反函数1 - 数论 - 杜教筛

题目大意：给定n,k,求满足miu(x)=n的第k小的x。k<=1e9。
题解：考虑令a,b,c表示1,0,-1的个数，二分答案，设为x，那么a+b+c=x,a+c= $\sum_{i=1}^n\mu^2(i)=\sum_{i=1}^n\left\lfloor\frac n{i^2}\right\rfloor\mu(i),a-c=\sum_{i=1}^n\mu(i)$，最后一个杜教筛即可。

// luogu-judger-enable-o2
#include<bits/stdc++.h>
#define rep(i,a,b) for(int i=a;i<=b;i++)
#define lint long long
#define ull unsigned lint
#define db long double
#define pb push_back
#define mp make_pair
#define fir first
#define sec second
#define gc getchar()
#define debug(x) cerr<<#x<<"="<<x
#define sp <<" "
#define ln <<endl
using namespace std;
typedef pair<int,int> pii;
typedef set<int>::iterator sit;
inline int inn()
{
    int x,ch;while((ch=gc)<'0'||ch>'9');
    x=ch^'0';while((ch=gc)>='0'&&ch<='9')
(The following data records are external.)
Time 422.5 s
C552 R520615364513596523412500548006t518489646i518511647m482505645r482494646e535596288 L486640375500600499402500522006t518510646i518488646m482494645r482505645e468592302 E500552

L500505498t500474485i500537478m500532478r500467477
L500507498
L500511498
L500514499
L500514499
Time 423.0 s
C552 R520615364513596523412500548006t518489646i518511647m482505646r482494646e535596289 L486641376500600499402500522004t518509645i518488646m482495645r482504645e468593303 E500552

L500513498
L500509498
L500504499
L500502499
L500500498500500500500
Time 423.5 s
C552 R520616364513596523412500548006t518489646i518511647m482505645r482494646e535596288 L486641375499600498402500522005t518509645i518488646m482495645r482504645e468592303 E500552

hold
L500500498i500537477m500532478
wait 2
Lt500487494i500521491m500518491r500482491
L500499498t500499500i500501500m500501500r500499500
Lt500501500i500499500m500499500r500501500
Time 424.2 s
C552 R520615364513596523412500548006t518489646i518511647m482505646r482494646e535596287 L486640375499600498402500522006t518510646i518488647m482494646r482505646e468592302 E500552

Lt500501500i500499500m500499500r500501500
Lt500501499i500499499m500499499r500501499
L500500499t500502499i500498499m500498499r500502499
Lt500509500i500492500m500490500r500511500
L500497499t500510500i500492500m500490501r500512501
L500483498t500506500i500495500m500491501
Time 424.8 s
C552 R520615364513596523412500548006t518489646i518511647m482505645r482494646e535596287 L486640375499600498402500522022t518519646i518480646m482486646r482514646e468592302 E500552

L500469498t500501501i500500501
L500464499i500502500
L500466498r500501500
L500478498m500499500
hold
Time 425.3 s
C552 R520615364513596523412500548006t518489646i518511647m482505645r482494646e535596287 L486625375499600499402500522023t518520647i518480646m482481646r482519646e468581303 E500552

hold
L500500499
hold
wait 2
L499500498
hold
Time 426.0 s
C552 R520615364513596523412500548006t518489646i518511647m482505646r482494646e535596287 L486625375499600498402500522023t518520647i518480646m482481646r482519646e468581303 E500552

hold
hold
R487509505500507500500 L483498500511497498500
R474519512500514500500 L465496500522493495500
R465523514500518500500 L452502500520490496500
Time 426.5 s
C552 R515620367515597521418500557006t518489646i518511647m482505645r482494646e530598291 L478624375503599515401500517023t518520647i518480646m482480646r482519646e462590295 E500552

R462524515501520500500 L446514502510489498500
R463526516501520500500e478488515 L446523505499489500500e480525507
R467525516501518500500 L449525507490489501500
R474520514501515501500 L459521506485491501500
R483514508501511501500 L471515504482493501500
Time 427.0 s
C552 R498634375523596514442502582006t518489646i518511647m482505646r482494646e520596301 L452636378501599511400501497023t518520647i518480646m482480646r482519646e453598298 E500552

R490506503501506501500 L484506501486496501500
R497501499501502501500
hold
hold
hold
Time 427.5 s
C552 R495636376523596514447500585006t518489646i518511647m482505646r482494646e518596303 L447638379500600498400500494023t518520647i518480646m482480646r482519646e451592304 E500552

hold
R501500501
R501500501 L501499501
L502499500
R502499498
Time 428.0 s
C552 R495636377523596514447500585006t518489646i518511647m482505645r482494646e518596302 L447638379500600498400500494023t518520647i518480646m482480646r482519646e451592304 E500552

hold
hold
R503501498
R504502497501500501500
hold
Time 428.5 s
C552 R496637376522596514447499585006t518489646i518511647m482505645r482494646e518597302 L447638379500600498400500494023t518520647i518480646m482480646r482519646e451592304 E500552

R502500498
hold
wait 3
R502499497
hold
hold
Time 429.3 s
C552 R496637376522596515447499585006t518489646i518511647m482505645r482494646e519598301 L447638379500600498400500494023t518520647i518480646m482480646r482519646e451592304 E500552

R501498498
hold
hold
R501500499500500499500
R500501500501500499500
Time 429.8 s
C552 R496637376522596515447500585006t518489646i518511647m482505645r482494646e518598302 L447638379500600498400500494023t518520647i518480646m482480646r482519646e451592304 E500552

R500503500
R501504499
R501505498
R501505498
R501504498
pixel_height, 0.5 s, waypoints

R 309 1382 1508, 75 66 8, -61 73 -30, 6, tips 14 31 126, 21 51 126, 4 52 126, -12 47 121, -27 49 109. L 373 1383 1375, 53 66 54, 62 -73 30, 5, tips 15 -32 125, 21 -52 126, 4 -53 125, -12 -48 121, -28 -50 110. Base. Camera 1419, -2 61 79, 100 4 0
        x=(x<<1)+(x<<3)+(ch^'0');return x;
}
const int N=10000010;int v;lint iN;
bool np[N];int p[N],ms[N];
unordered_map<lint,lint> sav;
inline int prelude(int n)
{
    ms[1]=1;
    for(int i=2,c=0;i<=n;i++)
    {
        if(!np[i]) p[++c]=i,ms[i]=-1;
        rep(j,1,c&&p[j]<=n/i)
        {
            int x=p[j]*i;np[x]=1,ms[x]=-ms[i];
            if(i%p[j]==0) { ms[x]=0;break; }
        }
    }
    rep(i,2,n) ms[i]+=ms[i-1];
    return 0;
}
inline lint getz(lint n)
{
    if(n<N) return ms[n];
    if(sav.count(n)) return sav[n];
    lint ans=0;
    for(lint s=2,t;s<=n;s=t+1)
        t=n/(n/s),ans+=getz(n/s)*(t-s+1);
    return sav[n]=1-ans;
}
inline lint gety(lint n)
{
    lint ans=0;rep(i,1,n/i) ans+=n/i/i*(ms[i]-ms[i-1]);return ans;
}
inline lint check(lint x)
{
    lint y=gety(x),z=getz(x);
    if(v==0) return x-y;
    if(v==1) return (y+z)>>1;
    return (y-z)>>1;
}
int main()
{
    lint k;cin>>v>>k;prelude(N-1);
    lint L=1,R=5e9,mid=(L+R)>>1;
    while(L<=R)
    {
        if(check(mid)>=k) R=mid-1;
        else L=mid+1;mid=(L+R)>>1;
    }
    cout<<L<<endl;return 0;
}